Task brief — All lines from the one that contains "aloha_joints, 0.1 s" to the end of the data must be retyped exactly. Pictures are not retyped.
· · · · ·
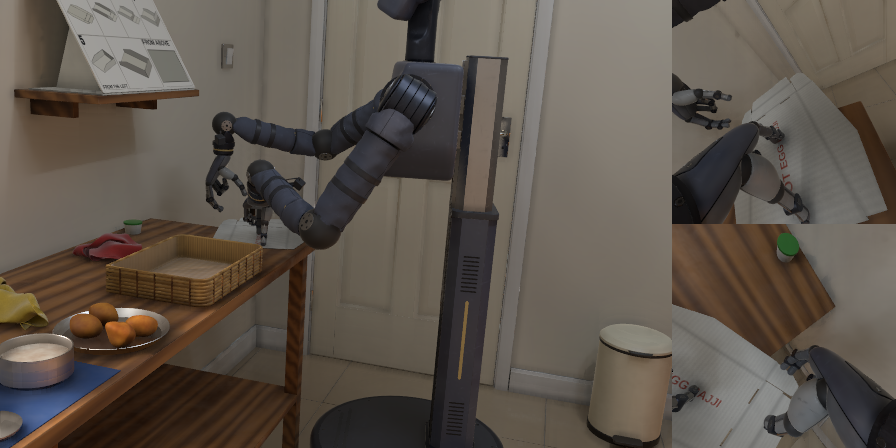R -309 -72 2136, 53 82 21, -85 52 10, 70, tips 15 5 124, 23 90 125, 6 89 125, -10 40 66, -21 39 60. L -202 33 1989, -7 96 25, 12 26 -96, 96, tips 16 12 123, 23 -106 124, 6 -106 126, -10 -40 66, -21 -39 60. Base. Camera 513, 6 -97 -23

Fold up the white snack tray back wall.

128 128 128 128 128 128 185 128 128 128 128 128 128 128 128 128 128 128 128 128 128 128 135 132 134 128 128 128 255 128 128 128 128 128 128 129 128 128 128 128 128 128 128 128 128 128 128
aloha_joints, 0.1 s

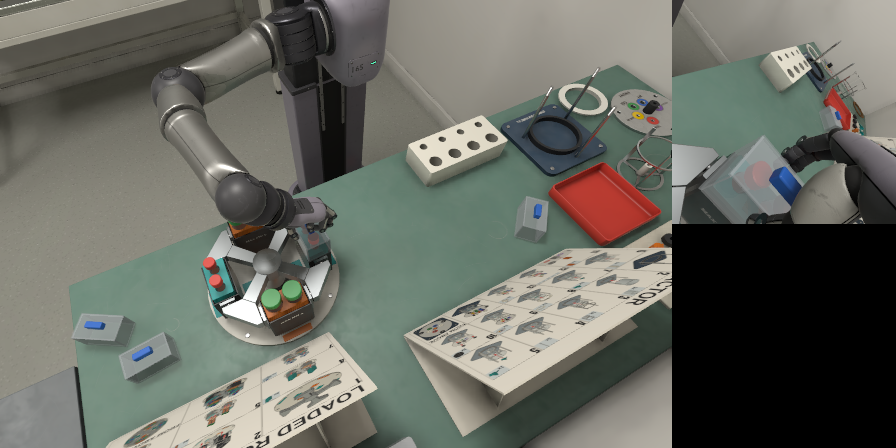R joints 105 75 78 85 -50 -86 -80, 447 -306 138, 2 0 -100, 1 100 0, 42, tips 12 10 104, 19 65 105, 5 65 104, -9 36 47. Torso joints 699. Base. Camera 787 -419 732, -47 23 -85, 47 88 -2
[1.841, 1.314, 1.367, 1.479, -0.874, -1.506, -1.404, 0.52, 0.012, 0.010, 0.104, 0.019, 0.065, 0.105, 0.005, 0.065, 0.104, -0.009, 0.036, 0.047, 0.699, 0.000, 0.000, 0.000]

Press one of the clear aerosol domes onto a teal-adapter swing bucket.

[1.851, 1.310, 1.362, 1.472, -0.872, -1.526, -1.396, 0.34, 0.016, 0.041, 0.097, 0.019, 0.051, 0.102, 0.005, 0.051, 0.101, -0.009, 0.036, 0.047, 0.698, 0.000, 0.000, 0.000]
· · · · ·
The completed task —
aloha_joints, 0.1 s

R joints 105 75 78 85 -50 -86 -80, 447 -306 138, 2 0 -100, 1 100 0, 42, tips 12 10 104, 19 65 105, 5 65 104, -9 36 47. Torso joints 699. Base. Camera 787 -419 732, -47 23 -85, 47 88 -2
[1.841, 1.314, 1.367, 1.479, -0.874, -1.506, -1.404, 0.52, 0.012, 0.010, 0.104, 0.019, 0.065, 0.105, 0.005, 0.065, 0.104, -0.009, 0.036, 0.047, 0.699, 0.000, 0.000, 0.000]

Press one of the clear aerosol domes onto a teal-adapter swing bucket.

[1.851, 1.310, 1.362, 1.472, -0.872, -1.526, -1.396, 0.34, 0.016, 0.041, 0.097, 0.019, 0.051, 0.102, 0.005, 0.051, 0.101, -0.009, 0.036, 0.047, 0.698, 0.000, 0.000, 0.000]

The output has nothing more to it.